In his discussion of R. Hayyim's responses to the two grave challenges facing nineteenth century Lithuanian Jewry, Lamm also eliminates several persistent historical myths. Among the most important are the often repeated myth that R. Hayyim was merely continuing the views and program of the Vilna Gaon. As Lamm fully documents, the truth is the very reverse: it was because of his own insight and originality that R. Hayyim initiated the establishment of the innovative Volozhiner Yeshiva; that the attitude he adopts toward Chasidism was quite different from that of the Gaon, and that his interpretation of Lurianic Kabbalah and of Torah lishmah were theoretical innovations that had few precedents.

It is unfortunate that Lamm has not considered the effect of the even greater antinomian threat posed to rabbinic Judaism by the growing reformist Haskalah movement arising in Western and Central Europe, for surely R. Hayyim was as well aware of the dangers posed by this ideology as were Chasidic leaders such as R. Schneour Zalman and Rabbi Nahman of Breslov. Very possibly, R. Hayyim's willingness to ?normalize? Chasidism within rabbinic Judaism and the extraordinary emphases he placed on Torah study lishmah and on punctiliousness in the performance of mitzvot were at least in apart his responses to the potent threat emerging from this deliberately antinomian movement. Furthermore, the sociological implications of the mitnagdic emphasis on Torah lishmah as an ideal meant only for an elite as opposed to the Chasidic emphasis on practice intended for the masses should have been more fruitfully explored by Lamm. Finally, it should be noticed that R. Hayyim's interpretation of the Lurianic Kabbalah actually implies the elimination of its study, as it, too, constitutes a distraction from Torah study lishmah; that this was deliberate can be inferred from the act that R. Hayyim did, indeed, exclude Kabbalah from the Volozhiner Yeshiva's curriculum.

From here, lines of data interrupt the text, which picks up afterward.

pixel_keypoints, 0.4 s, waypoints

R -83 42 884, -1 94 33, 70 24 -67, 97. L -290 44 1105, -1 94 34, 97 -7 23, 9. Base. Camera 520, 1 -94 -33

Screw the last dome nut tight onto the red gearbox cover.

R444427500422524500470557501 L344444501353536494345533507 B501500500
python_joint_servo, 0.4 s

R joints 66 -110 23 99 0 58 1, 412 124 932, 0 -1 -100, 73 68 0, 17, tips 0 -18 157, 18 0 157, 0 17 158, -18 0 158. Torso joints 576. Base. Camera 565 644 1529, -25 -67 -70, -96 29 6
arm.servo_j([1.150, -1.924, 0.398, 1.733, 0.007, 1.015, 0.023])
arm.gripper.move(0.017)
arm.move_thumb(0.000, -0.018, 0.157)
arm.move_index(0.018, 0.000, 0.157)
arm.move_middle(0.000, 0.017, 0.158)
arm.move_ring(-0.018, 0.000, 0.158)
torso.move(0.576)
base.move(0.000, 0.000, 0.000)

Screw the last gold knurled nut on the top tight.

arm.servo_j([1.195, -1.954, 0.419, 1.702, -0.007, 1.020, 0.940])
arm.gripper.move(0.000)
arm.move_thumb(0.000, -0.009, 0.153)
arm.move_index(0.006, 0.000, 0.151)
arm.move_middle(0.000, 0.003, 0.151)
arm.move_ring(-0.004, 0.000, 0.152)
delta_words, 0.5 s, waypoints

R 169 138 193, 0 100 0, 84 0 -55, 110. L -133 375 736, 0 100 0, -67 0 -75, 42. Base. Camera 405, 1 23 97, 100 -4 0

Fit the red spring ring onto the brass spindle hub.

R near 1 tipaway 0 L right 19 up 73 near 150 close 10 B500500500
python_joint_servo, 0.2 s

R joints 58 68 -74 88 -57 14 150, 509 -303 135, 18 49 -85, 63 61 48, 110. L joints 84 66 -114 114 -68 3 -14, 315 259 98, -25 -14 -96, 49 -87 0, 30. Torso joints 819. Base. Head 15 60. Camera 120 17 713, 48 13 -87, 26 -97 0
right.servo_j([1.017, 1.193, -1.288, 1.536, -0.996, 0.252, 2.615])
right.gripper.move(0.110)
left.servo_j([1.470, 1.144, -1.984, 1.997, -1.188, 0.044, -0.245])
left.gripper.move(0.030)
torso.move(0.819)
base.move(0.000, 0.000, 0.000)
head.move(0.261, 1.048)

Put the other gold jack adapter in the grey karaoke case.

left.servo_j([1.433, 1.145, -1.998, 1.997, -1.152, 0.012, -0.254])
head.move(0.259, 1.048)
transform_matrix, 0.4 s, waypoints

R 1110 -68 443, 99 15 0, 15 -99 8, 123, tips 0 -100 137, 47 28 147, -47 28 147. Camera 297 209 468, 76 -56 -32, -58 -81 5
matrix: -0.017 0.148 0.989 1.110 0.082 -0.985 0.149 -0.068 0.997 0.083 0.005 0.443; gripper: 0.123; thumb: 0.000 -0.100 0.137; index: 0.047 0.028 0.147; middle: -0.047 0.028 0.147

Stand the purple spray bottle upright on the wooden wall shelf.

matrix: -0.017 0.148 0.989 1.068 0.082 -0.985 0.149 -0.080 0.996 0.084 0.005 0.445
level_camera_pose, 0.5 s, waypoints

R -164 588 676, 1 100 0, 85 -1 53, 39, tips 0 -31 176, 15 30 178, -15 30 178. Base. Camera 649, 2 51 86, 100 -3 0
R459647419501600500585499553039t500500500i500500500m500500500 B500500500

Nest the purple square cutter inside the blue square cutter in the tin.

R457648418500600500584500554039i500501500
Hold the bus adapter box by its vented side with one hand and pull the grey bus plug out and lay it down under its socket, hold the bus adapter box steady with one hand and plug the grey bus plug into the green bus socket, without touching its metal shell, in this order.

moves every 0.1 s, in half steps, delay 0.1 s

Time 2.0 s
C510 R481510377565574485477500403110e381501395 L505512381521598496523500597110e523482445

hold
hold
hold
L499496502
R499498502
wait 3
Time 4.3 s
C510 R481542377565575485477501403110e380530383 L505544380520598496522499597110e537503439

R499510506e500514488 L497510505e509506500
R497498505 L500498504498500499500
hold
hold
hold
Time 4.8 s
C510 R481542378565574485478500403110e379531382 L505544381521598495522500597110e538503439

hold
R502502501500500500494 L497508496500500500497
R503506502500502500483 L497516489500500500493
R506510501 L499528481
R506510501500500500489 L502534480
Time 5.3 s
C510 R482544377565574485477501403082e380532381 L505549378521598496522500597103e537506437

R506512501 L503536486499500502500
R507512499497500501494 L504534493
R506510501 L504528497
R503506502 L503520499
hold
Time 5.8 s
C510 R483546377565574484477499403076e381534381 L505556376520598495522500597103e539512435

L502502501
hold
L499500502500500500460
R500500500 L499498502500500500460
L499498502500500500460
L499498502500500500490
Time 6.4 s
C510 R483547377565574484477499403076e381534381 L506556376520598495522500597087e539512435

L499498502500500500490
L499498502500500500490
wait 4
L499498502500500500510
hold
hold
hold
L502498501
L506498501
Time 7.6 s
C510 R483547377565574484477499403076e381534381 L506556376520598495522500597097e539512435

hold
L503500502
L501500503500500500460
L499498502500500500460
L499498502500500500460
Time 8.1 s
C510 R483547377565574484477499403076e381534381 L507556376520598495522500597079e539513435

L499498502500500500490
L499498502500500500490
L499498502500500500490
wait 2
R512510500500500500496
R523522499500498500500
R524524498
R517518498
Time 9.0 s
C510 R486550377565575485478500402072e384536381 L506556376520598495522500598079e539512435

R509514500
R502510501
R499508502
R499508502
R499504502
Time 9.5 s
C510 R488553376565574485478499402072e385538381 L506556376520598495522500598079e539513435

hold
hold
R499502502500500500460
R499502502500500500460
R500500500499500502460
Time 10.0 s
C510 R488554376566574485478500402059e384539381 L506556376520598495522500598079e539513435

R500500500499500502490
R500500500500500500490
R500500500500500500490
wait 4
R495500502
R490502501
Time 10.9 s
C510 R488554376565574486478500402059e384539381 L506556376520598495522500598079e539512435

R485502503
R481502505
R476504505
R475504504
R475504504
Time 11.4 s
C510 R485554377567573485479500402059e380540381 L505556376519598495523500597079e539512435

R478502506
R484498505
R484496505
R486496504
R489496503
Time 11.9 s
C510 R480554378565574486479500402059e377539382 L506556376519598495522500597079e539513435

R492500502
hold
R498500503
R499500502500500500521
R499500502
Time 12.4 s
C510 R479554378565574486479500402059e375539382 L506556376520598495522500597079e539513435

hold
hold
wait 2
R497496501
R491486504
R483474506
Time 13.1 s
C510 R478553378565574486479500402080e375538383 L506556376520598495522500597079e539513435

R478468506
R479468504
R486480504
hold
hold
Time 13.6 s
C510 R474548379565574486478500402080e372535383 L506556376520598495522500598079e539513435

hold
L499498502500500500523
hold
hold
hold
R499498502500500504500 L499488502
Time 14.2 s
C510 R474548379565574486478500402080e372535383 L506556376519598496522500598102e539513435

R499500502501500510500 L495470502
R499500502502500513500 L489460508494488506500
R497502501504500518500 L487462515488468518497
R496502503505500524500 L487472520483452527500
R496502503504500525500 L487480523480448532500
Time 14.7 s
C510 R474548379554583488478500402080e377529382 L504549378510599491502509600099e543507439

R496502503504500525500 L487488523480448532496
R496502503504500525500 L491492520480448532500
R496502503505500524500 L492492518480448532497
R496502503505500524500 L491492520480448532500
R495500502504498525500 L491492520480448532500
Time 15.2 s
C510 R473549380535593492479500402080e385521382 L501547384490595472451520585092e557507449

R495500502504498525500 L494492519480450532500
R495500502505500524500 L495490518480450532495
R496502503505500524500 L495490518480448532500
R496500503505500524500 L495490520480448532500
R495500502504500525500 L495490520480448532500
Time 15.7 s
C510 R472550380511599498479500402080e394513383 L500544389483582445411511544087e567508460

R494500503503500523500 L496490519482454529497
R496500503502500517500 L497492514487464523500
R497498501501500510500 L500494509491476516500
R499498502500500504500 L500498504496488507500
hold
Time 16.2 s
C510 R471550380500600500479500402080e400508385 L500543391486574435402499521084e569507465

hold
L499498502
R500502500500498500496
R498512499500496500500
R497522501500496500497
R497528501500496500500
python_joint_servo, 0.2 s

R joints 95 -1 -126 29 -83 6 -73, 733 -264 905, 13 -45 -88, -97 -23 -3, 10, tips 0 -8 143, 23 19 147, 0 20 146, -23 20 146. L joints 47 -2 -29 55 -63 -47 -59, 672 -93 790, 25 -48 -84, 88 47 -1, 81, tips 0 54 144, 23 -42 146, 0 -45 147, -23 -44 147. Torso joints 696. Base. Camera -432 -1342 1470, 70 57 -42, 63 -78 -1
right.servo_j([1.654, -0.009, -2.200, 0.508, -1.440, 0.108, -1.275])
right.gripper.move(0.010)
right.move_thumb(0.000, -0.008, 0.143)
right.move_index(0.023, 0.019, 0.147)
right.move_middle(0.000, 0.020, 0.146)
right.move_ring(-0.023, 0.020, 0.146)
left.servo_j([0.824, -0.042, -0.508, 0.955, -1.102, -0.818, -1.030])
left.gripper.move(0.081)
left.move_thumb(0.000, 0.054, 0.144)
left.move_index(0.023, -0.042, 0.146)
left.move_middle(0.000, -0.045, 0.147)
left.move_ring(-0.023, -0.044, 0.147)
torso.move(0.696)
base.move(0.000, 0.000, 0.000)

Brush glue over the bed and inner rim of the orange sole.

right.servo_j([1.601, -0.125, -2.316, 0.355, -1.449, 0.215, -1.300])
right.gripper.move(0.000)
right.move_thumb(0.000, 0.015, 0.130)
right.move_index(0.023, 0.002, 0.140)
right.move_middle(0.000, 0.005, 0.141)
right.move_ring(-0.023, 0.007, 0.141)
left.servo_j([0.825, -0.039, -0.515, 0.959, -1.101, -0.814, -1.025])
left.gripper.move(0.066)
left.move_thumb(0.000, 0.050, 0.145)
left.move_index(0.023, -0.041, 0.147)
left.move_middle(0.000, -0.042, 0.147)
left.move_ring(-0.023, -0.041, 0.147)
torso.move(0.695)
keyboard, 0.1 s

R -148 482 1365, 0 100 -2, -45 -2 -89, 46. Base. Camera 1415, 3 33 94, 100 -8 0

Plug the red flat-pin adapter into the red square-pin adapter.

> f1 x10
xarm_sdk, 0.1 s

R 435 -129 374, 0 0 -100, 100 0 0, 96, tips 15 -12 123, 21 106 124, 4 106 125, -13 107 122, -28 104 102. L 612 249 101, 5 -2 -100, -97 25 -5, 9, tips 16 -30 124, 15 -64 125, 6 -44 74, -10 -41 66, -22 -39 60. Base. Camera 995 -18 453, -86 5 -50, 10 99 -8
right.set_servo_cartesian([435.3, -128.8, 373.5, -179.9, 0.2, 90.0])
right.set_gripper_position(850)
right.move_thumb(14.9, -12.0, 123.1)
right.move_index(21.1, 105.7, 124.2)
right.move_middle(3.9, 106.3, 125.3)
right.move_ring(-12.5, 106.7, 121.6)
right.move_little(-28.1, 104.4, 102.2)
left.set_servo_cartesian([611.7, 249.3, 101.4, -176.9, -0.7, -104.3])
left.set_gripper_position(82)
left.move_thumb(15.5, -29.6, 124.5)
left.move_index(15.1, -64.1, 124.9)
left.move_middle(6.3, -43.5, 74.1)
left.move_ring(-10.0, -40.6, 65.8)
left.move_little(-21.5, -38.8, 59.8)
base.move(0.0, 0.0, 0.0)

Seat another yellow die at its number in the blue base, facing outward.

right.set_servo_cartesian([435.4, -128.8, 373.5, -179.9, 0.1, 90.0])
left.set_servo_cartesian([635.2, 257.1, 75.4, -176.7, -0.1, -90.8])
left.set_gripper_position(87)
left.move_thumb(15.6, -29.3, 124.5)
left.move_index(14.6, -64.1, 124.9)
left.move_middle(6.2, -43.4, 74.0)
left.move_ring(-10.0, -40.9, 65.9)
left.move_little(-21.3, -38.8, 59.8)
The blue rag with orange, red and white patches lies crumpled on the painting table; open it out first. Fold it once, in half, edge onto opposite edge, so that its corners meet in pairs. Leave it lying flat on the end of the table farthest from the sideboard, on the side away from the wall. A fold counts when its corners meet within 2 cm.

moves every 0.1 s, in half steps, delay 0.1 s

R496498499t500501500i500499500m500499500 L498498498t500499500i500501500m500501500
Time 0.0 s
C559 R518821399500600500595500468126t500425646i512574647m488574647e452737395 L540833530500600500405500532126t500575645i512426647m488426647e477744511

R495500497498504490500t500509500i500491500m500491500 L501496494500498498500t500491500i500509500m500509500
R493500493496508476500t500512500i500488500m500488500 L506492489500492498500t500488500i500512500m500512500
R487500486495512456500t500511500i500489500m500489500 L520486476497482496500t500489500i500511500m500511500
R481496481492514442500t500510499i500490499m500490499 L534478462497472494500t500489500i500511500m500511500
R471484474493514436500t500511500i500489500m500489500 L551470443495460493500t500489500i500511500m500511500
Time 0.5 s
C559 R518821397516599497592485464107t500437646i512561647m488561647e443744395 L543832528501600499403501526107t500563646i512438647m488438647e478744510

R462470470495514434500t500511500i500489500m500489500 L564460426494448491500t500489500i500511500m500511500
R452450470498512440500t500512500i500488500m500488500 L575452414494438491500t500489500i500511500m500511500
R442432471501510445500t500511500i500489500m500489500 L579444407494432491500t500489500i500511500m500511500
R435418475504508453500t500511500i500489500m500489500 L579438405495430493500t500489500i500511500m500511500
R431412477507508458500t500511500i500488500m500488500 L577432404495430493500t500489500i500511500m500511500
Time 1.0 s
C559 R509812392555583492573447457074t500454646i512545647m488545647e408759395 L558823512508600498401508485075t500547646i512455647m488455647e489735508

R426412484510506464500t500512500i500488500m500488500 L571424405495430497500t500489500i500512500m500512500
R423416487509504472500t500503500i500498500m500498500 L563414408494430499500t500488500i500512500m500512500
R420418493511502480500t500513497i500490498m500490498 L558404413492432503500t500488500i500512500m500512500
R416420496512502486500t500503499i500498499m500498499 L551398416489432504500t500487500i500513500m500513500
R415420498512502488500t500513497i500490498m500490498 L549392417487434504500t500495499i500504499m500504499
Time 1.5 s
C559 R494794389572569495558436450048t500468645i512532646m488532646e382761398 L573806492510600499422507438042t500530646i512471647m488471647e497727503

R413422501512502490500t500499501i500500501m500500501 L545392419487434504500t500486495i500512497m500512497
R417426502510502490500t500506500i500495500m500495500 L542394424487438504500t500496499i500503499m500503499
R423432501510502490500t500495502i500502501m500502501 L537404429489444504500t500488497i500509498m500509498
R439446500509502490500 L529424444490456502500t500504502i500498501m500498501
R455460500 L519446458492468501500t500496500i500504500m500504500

These caveats aside, Lamm's carefully researched, closely reasoned study of R. Hayyim of Volozhin constitutes a major contribution to the history of modern Jewish thought and provides the English‑speaking public with access to the ideological and institutional innovations and achievements of a figure who still exercises profound influence in the contemporary Jewish world. Attentive study of Torah Lishmah will, therefore, amply reward its every reader.

Joseph Udelson is Professor of History at Tennessee State University.